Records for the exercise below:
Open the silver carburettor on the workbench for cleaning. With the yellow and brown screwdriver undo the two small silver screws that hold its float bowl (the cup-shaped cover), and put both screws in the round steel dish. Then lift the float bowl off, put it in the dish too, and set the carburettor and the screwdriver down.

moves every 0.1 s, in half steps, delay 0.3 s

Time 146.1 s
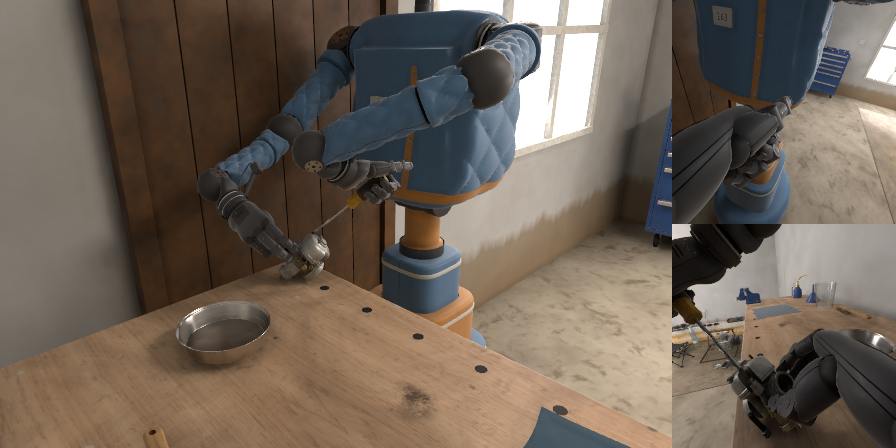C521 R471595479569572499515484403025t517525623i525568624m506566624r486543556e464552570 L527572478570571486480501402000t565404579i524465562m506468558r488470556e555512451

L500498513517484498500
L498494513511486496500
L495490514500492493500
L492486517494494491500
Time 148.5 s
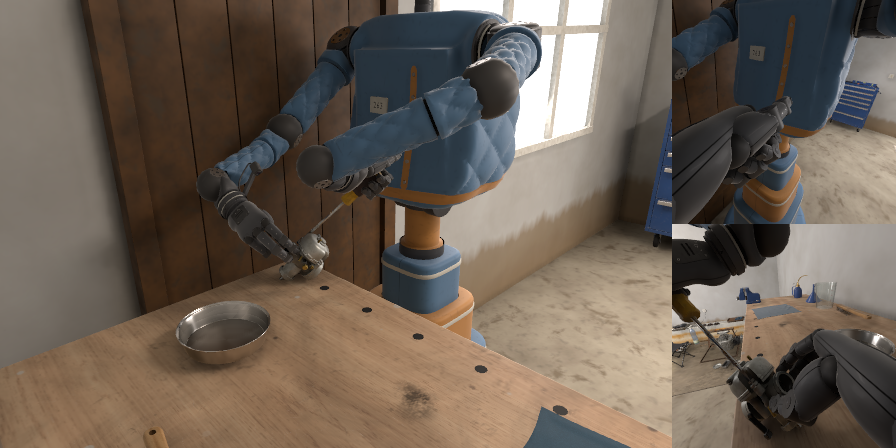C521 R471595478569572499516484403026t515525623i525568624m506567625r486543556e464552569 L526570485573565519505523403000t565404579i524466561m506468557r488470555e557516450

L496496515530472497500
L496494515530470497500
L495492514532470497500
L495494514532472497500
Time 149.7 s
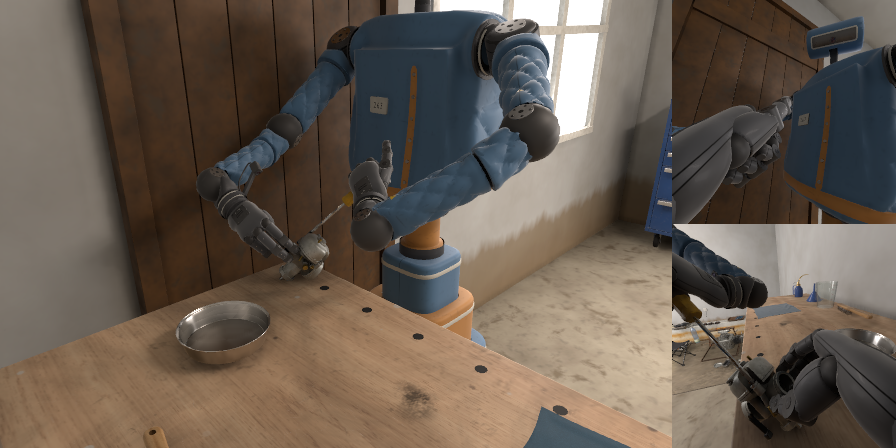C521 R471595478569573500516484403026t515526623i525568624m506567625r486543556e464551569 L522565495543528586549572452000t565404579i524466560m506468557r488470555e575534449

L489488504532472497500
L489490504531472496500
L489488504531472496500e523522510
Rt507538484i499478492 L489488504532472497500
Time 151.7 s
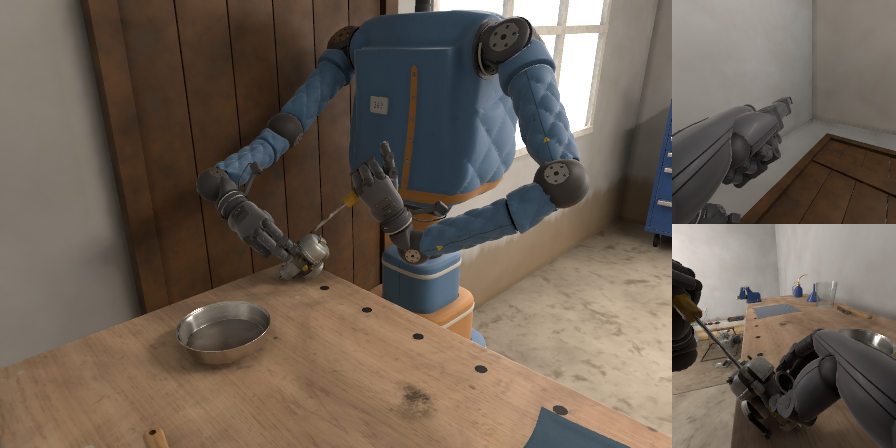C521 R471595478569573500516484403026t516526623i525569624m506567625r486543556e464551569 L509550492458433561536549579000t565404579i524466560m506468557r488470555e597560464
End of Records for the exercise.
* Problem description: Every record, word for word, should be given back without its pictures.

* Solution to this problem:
Open the silver carburettor on the workbench for cleaning. With the yellow and brown screwdriver undo the two small silver screws that hold its float bowl (the cup-shaped cover), and put both screws in the round steel dish. Then lift the float bowl off, put it in the dish too, and set the carburettor and the screwdriver down.

moves every 0.1 s, in half steps, delay 0.3 s

Time 146.1 s
C521 R471595479569572499515484403025t517525623i525568624m506566624r486543556e464552570 L527572478570571486480501402000t565404579i524465562m506468558r488470556e555512451

L500498513517484498500
L498494513511486496500
L495490514500492493500
L492486517494494491500
Time 148.5 s
C521 R471595478569572499516484403026t515525623i525568624m506567625r486543556e464552569 L526570485573565519505523403000t565404579i524466561m506468557r488470555e557516450

L496496515530472497500
L496494515530470497500
L495492514532470497500
L495494514532472497500
Time 149.7 s
C521 R471595478569573500516484403026t515526623i525568624m506567625r486543556e464551569 L522565495543528586549572452000t565404579i524466560m506468557r488470555e575534449

L489488504532472497500
L489490504531472496500
L489488504531472496500e523522510
Rt507538484i499478492 L489488504532472497500
Time 151.7 s
C521 R471595478569573500516484403026t516526623i525569624m506567625r486543556e464551569 L509550492458433561536549579000t565404579i524466560m506468557r488470555e597560464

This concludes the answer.